Posted on 07/29/2006 9:09:21 AM PDT by Maelstorm
UCR researchers have made a major leap forward in understanding how the brain programs innate behavior. The discovery could have future applications in engineering new behaviors in animals and intelligent robots.
Innate or "instinctive" behaviors are inborn and do not require learning or prior experience to be performed. Examples include courtship and sexual behaviors, escape and defensive maneuvers, and aggression.
Using the common fruit fly as a model organism, the researchers found through laboratory experiments that the innate behavior is initiated by a "command" hormone that orchestrates activities in discrete groups of peptide neurons in the brain. Peptide neurons are brain cells that release small proteins to communicate with other brain cells and the body.
The researchers report that the command hormone, called ecdysis-triggering hormone or ETH, activates discrete groups of brain peptide neurons in a stepwise manner, making the fruit fly perform a well-defined sequence of behaviors. The researchers propose that similar mechanisms could account for innate behaviors in other animals and even humans.
Study results appear as the cover article in this week's issue of Current Biology.
"To our knowledge, we are the first to describe how a circulating hormone turns on sequential steps of an innate behavior by inducing programmed release of brain chemicals," said Young-Joon Kim, a postgraduate researcher in UCR's Department of Entomology working with Michael Adams, professor of cell biology and neuroscience and professor of entomology, and the first author of the paper. "It is well known that such behaviors -- for example, sexual behavior or those related to aggression, escape or defense -- are programmed in the brain, and all are laid down in the genome. We found that not only do steps involved in innate behavior match exactly with discrete activities of the neurons in the brain but also that specific groups of peptide neurons are activated at very precise times, leading to each successive step of the behavioral sequence."
In their experiments, which involved state of the art imaging techniques that helped the researchers see activated neurons light up in the fruit fly brain, the researchers specifically focused on arthropods, such as insects. Insects pass through multiple developmental stages during their life history. Each transition requires molting, a process in which a new exoskeleton (or cuticle) is produced and the old is shed. Insects shed the old cuticle by performing an innate behavior consisting of three distinct steps lasting about 100 minutes in total.
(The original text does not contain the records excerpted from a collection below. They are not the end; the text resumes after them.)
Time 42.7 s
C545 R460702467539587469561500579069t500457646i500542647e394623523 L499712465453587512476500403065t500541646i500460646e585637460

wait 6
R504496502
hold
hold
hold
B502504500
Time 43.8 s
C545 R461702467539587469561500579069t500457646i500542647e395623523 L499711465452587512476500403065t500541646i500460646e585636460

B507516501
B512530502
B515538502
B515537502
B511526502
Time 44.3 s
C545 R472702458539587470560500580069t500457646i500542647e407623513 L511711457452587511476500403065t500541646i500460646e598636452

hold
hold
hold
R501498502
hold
First, the researchers described the ecdysis sequence, an innate behavior that insects perform to escape their old cuticle, and showed that the insect initiates behavior shortly after appearance of ETH in the blood. The researchers then demonstrated that injection of the hormone into an animal generates the same behavior. To investigate mechanisms underlying this hormone-induced behavior, they used real-time imaging techniques to reveal activities in discrete sets of peptide neurons at very precise times, which corresponded to each successive step of the behavioral sequence. The researchers confirmed the results by showing that behavioral steps disappear or are altered upon killing certain groups of brain neurons with genetic tools.
"Our results apply not only to insects; they also may provide insights into how, in general, the mammalian brain programs behavior, and how it and the body schedule events," said Adams, who led the research team. "By understanding how innate behavior is wired in the brain, it becomes possible to manipulate behavior -- change its order, delay it or even eliminate it altogether -- all of which opens up ethical questions as to whether scientists should, or would want to, engineer behavior in this way in the future."
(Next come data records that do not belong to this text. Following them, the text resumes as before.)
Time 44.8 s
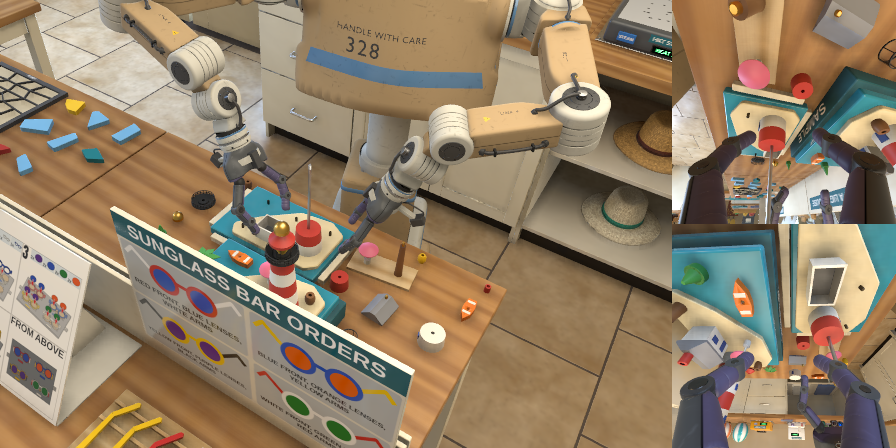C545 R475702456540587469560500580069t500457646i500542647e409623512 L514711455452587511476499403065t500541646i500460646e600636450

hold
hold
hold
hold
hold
The fruit fly is a powerful tool and a classic laboratory model for understanding human diseases and genetics because it shares many genes and biochemical pathways with humans.
Besides Kim and Adams, UCR's Dusan Zitnan, C. Giovanni Galizia and Kook-Ho Cho collaborated on the study which was supported by a grant from the National Institutes of Health and a Rotary Foundation Ambassadorial Scholarship to Kim.
I was wondering when someone would get around to figuring this out. Now the question is how to you program these built in behaviors?
PING
"Using the common fruit fly as a model organism..."
Substitute liberal-demokkkRATs when they run out of flies. Same thing.
Gee and all this time I tought it had to do with one's social enviroment and or religious up-bringing, ie: brain washing, silly me.
I think this really opens up a lot of questions and really complicates things for those who wish to ignore the clear evidence of intricate design in the biological world. I noticed this when I was researching the behavior of "cowbirds". It struck me that such behavior arising from natural selection was a real leap. Many coevolutionary relationships present this problem whether they be parasitic or symbiotic or a combination of the two. It will be interesting to see where this goes but of course this brings up the possibility of creating far more effective behavior control substances for use in treatments or other less benign applications.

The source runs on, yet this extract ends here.